E poi la guerra è fatta di pensieri, di contrapposizioni, di schieramenti.
Non tutte le guerre sono dichiarate. A volte si è semplicemente in guerra contro i propri pari, o contro se stessi.




Il soldatino di Cristina Bellemo e Veronica Ruffato (Zoolibri) racconta una di queste guerre ineffabili, inconsistenti, ma non per questo meno vere.

Il soldatino spicca fin dalla prima pagina, in mezzo a un esercito.


I suoi confini erano: a nord la testa con l'elmetto.
A sud i piedi con gli anfibi.
A est la mano sinistra che stringeva una bomba a mano.
A ovest la mano destra per sparare.

Con questa prosa arguta, ritmata, espressiva e precisa, che sembra uscire da un monologo teatrale, Cristina Bellemo ci accompagna lungo la narrazione.


Il soldatino pensa un pensiero solo: la guerra; ma una sera, stanco, cambia strada, si stacca dall'esercito, e finisce in una casa. Lì dentro c'è un uomo, e il soldatino pensa subito che sia il nemico, perché lui non sa pensare altro.
Poi, attraverso piccoli gesti, scopre la fiducia, la condivisione, il valore dello stare insieme.


Il soldatino racconta due storie.
Se chiudete gli occhi e ascoltate le parole, sentirete una storia di guerra e di pace, nel senso tradizionale del termine, forse un po' scontata nella sua morale, ma così ben costruita, nell'uso del linguaggio, da far scordare la sua prevedibilità.
Poi, però, ci sono le illustrazioni, che introducono dissonanze e raccontano qualcosa di diverso, più profondo e meno scontato, a chi vuole approfondire.

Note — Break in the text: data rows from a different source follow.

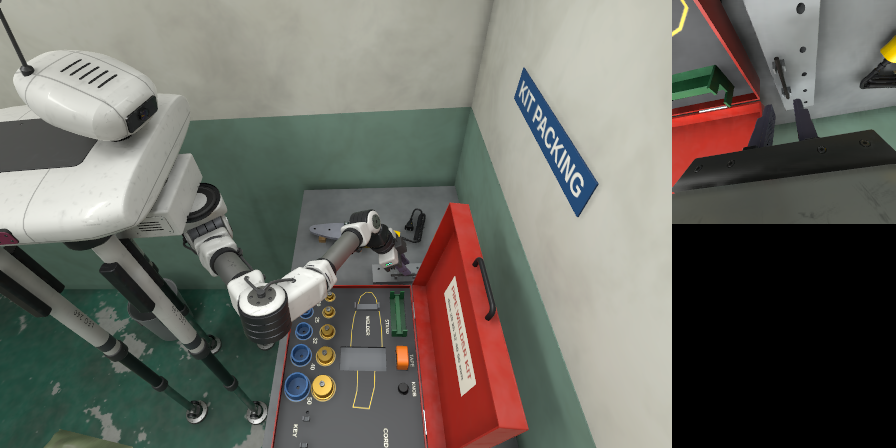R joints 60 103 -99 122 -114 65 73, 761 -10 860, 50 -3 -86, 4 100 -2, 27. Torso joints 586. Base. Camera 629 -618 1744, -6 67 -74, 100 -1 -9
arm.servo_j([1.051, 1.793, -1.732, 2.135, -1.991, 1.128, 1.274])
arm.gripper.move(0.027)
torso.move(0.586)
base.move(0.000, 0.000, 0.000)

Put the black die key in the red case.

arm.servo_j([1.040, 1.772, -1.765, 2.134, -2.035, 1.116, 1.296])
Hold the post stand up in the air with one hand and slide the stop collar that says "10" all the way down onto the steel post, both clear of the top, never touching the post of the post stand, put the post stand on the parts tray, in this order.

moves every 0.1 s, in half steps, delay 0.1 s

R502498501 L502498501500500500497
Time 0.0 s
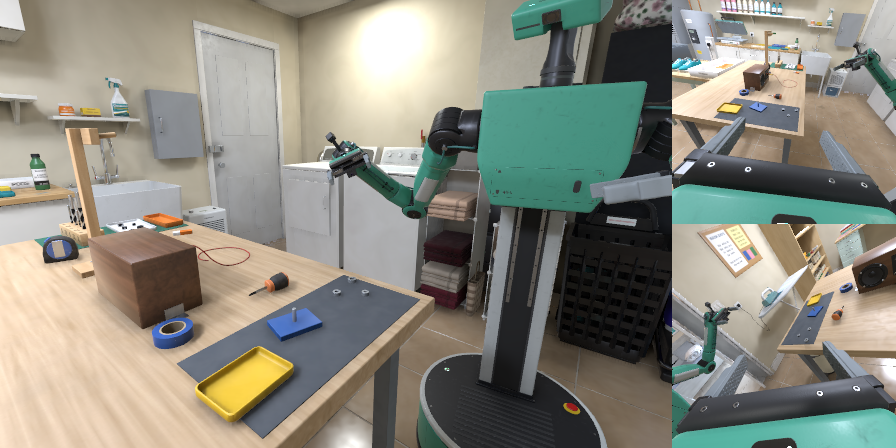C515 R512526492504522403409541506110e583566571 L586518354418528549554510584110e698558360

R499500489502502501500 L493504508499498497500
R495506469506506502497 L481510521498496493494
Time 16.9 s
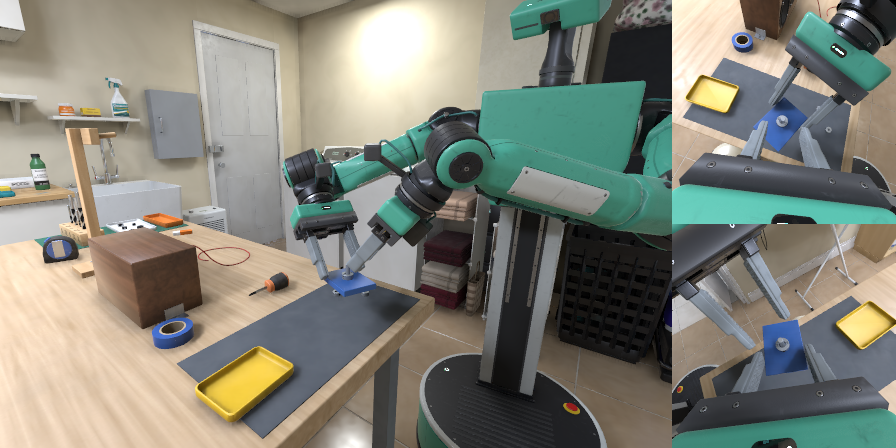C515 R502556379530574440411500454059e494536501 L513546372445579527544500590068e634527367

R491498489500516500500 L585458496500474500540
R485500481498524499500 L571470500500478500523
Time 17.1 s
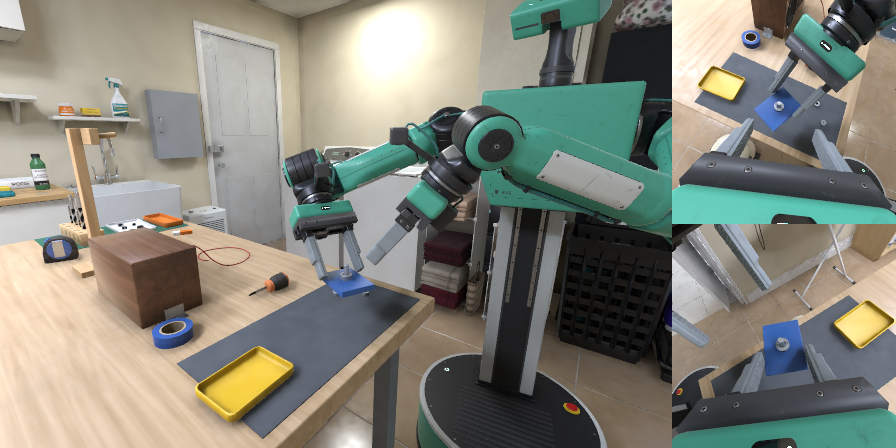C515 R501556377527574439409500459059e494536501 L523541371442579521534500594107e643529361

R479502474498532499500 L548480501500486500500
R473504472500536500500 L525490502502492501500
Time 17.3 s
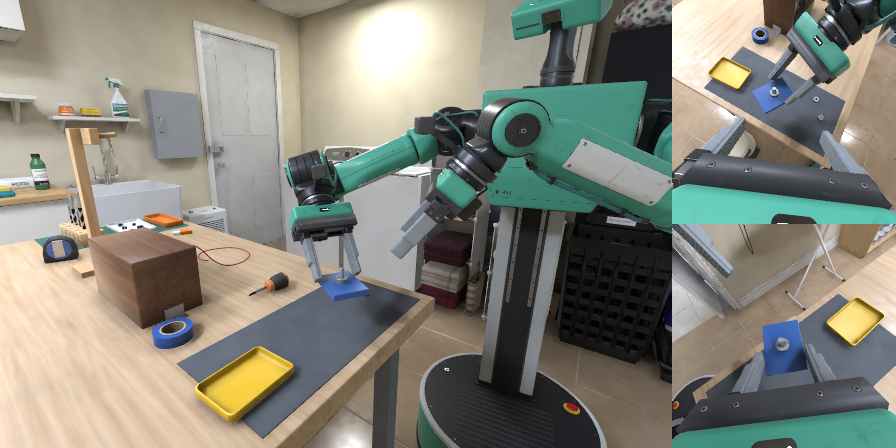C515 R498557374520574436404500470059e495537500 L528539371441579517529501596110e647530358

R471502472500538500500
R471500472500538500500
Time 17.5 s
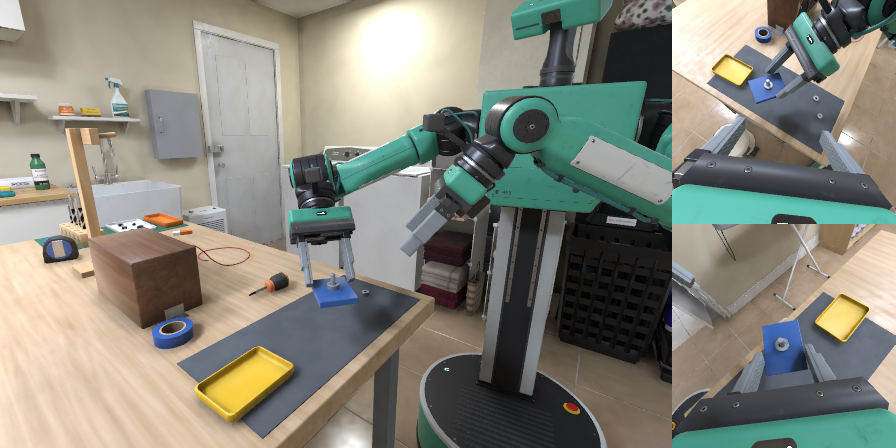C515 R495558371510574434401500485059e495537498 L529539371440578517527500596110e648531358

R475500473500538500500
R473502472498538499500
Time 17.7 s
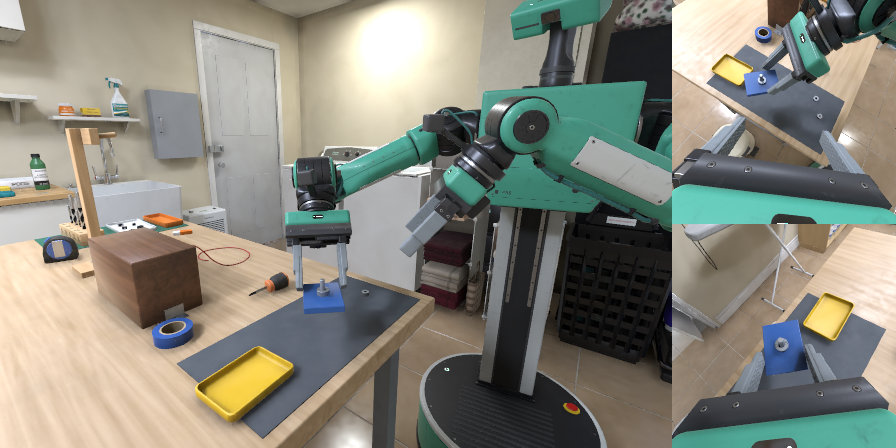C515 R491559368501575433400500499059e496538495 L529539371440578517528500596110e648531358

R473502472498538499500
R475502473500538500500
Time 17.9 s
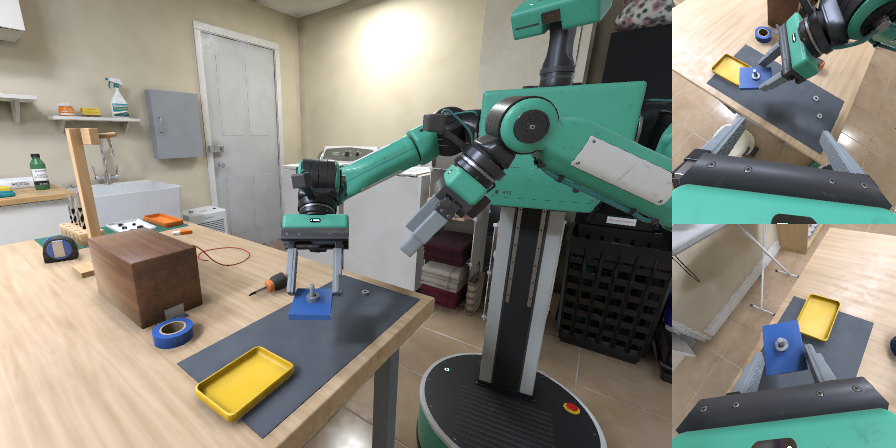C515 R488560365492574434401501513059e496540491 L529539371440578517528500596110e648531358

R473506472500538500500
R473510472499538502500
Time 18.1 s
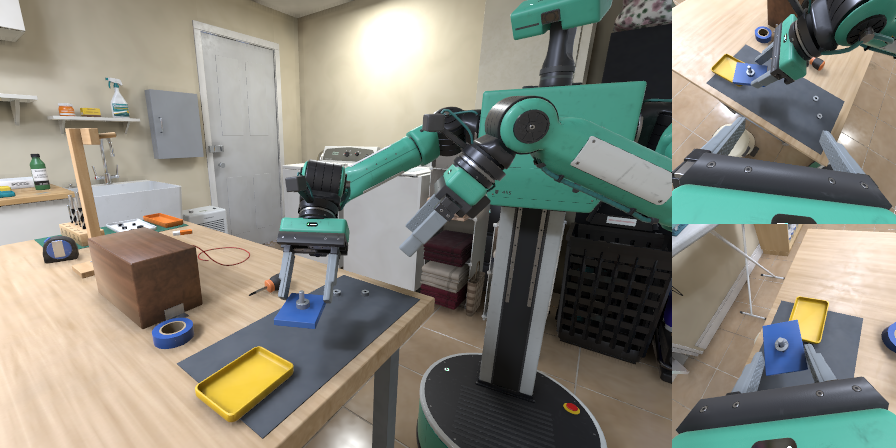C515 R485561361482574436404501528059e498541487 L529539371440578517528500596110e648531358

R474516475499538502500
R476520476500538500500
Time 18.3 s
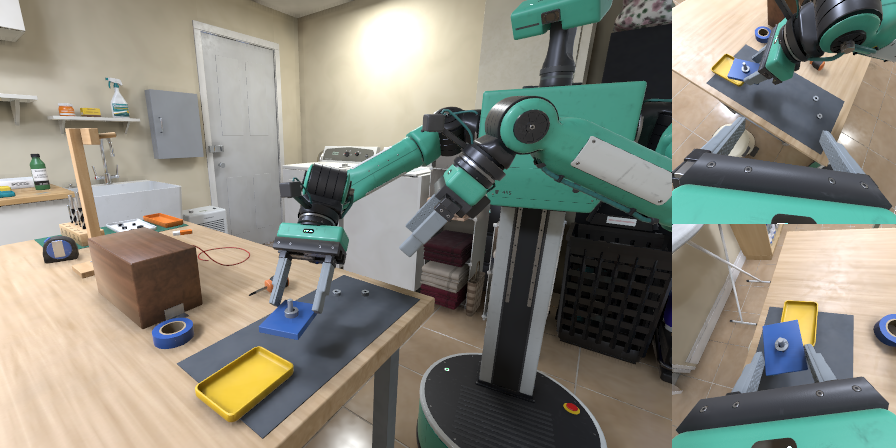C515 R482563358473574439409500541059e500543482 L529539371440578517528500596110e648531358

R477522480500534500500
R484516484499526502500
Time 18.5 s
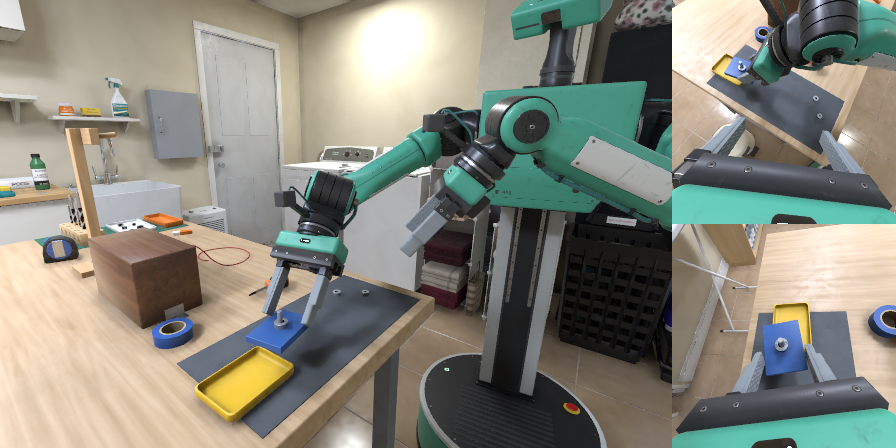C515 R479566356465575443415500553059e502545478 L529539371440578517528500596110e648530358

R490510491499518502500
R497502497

Checché ne dica il testo, quella che ha in mano il soldatino è una tromba, non un fucile, e accanto a lui non marciano soldati, ma cestisti, ballerine, giocatori di baseball.
Qual è la loro guerra?
Ognuno di loro guarda avanti, come ipnotizzato. Non c'è interazione, non c'è collaborazione, non c'è "insieme".
E la guerra, forse, è solo un bisogno di primeggiare, di competere, di raggiungere un risultato.
Anche i risguardi ci svelano un cambiamento, tra prima e dopo, tra la tensione individuale e l'armonia del fare le cose insieme.

Ha tante chiavi di lettura, Il soldatino. Forse racconta l'adolescenza, forse è ancora più universale.
È uno di quei libri che mutano, che alla seconda e terza lettura ti dicono cose che prima non osavano dire.

È un libro pacifista, ma di una pace che è prima di tutto dentro di noi.

Immaginate un documentario, di quelli che seguono passo passo la vita di un animale.
Ora, immaginatelo raccontato dall'animale stesso, con le sue sensazioni, gli odori che sente, le emozioni che prova.

ursula

Ursula. La vita di un'orsa nei boschi d'Italia, di Giuseppe Festa, fa seguito a Lupinella, il libro della stessa collana di Editoriale Scienza, che raccontava la storia di una lupa delle Alpi.

ursula

L'orsa Ursula racconta la sua vita in prima persona, mentre un calendario e la scansione in capitoli tengono conto della sua età.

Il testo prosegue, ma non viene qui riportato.